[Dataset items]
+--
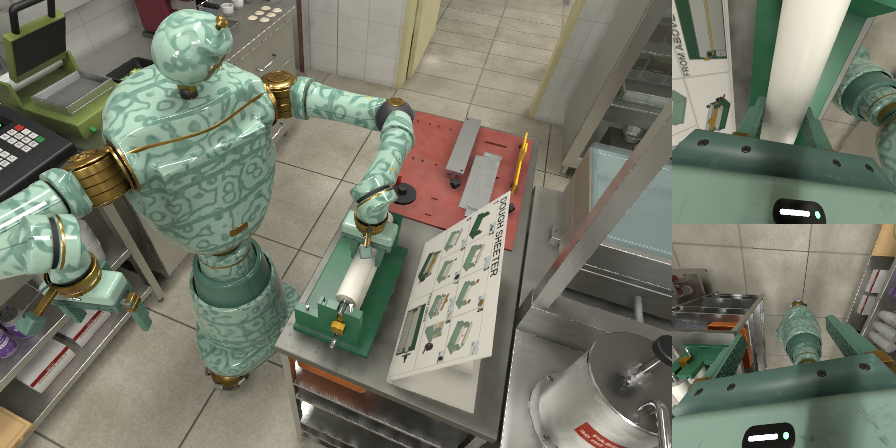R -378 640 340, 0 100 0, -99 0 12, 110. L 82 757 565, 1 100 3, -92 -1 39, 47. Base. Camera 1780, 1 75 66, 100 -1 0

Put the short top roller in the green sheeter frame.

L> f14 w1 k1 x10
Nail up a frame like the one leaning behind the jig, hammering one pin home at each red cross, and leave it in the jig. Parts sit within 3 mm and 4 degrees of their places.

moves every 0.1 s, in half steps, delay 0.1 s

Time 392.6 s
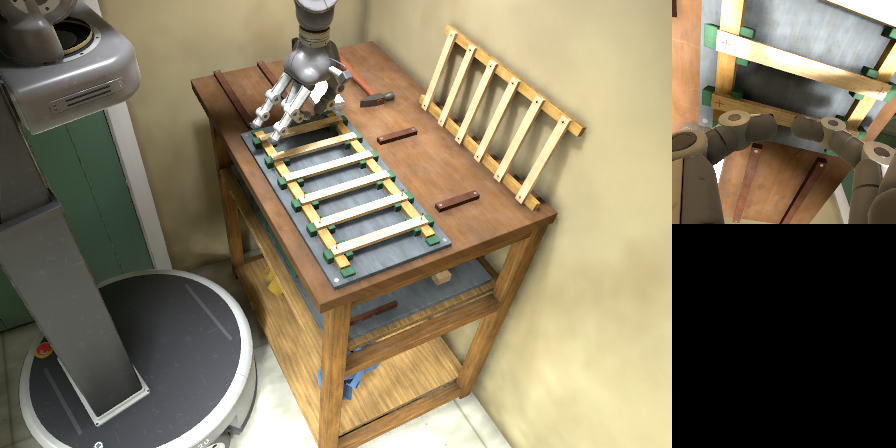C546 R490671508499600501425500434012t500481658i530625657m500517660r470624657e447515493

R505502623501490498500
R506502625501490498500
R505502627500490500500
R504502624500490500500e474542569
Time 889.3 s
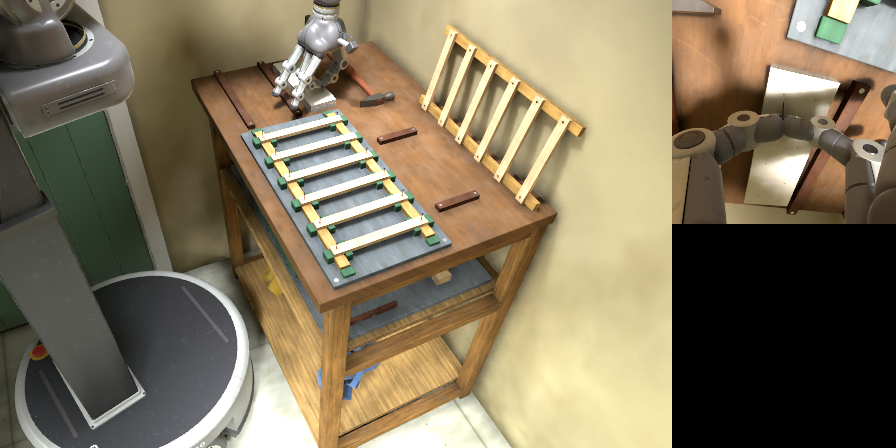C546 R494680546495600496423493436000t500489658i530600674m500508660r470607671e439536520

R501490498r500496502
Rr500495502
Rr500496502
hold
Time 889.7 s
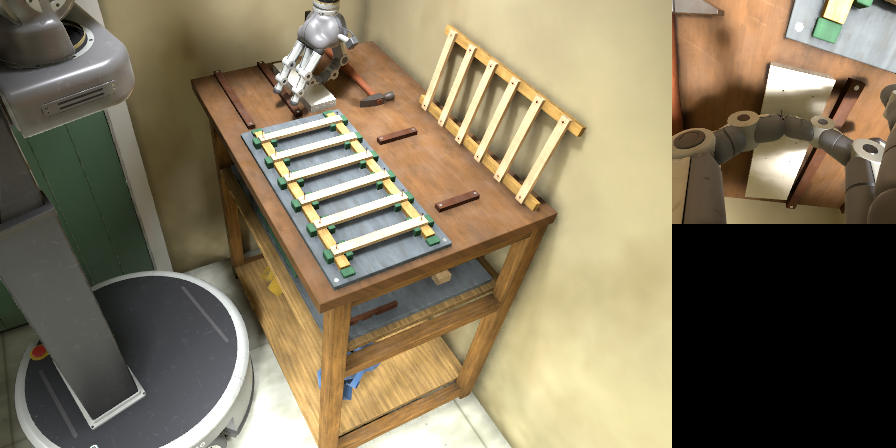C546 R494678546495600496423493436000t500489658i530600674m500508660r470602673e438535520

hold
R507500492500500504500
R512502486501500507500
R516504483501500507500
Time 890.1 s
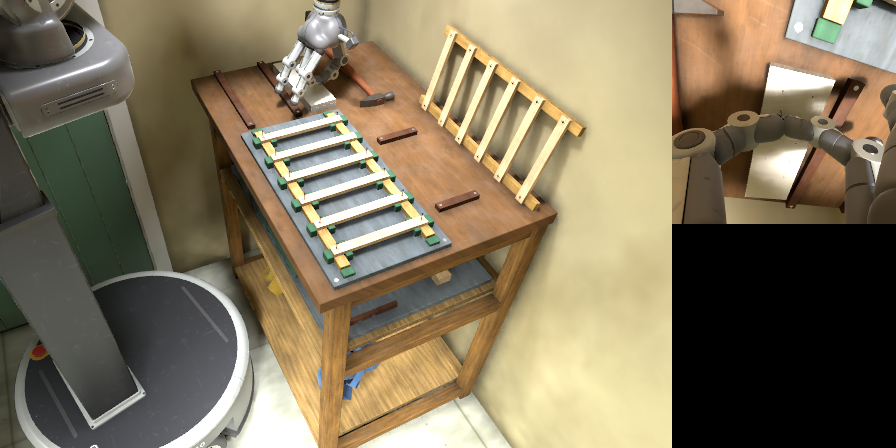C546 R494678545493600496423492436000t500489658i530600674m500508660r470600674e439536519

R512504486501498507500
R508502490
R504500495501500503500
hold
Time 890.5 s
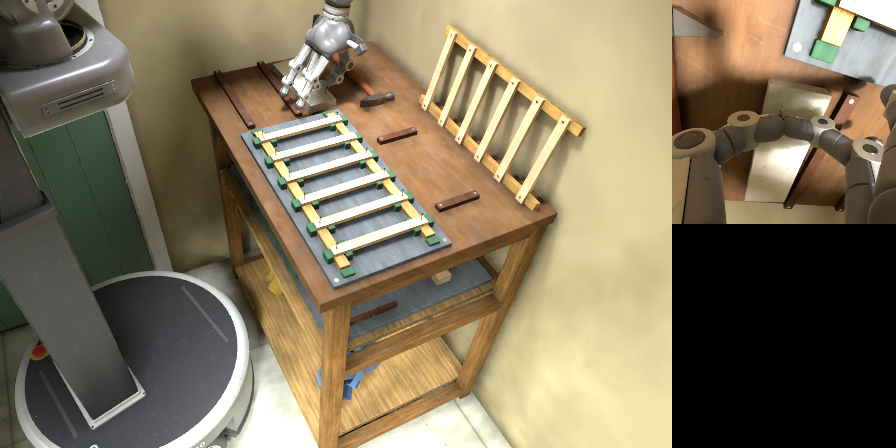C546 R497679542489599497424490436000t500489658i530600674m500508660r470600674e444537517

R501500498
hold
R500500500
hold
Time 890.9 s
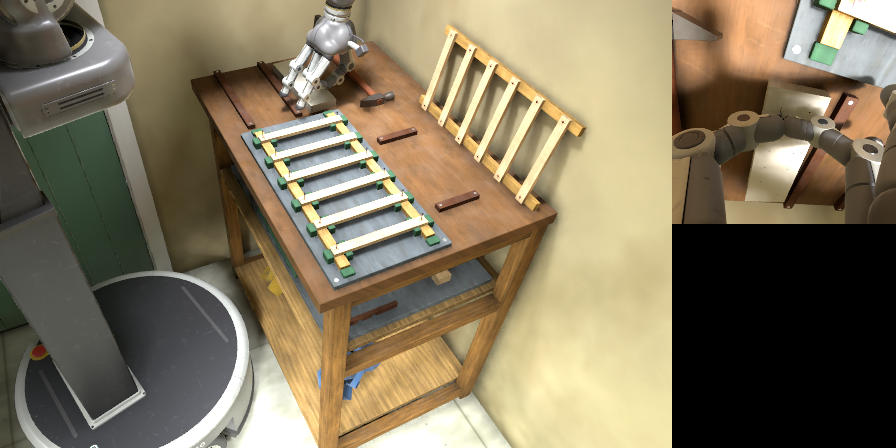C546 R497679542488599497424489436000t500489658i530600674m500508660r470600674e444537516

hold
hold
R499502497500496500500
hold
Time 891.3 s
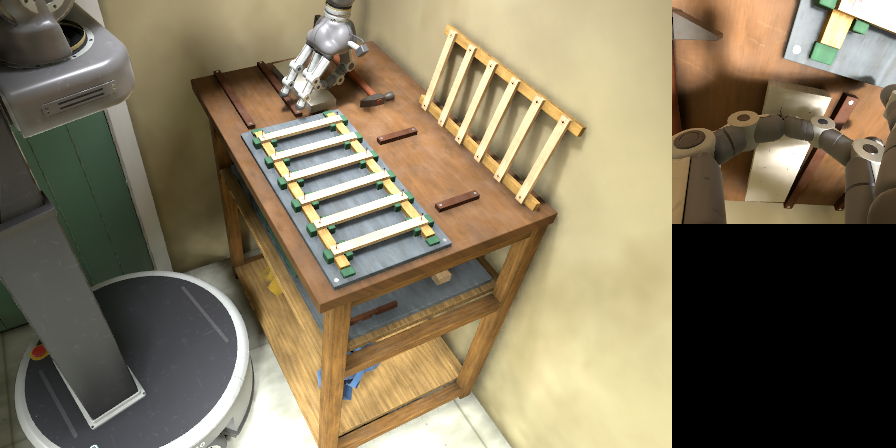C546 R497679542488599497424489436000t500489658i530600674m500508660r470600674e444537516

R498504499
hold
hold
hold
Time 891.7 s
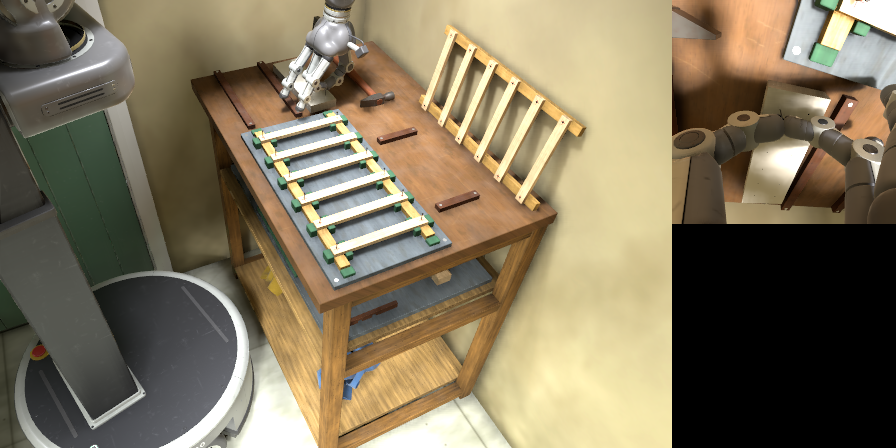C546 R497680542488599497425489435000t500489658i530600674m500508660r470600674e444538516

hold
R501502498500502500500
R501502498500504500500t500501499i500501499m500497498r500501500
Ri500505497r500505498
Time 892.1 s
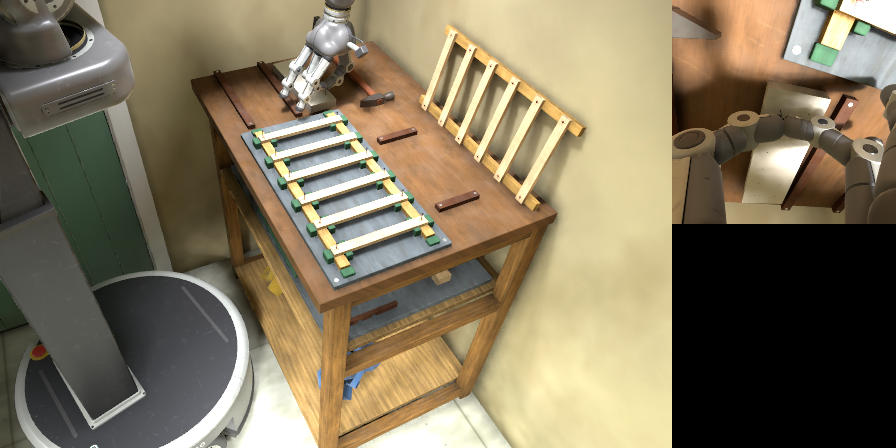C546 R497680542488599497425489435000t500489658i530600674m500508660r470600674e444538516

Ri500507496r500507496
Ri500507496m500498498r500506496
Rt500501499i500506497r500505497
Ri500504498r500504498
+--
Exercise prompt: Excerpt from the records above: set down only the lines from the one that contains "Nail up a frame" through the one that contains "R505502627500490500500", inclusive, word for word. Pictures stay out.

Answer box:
Nail up a frame like the one leaning behind the jig, hammering one pin home at each red cross, and leave it in the jig. Parts sit within 3 mm and 4 degrees of their places.

moves every 0.1 s, in half steps, delay 0.1 s

Time 392.6 s
C546 R490671508499600501425500434012t500481658i530625657m500517660r470624657e447515493

R505502623501490498500
R506502625501490498500
R505502627500490500500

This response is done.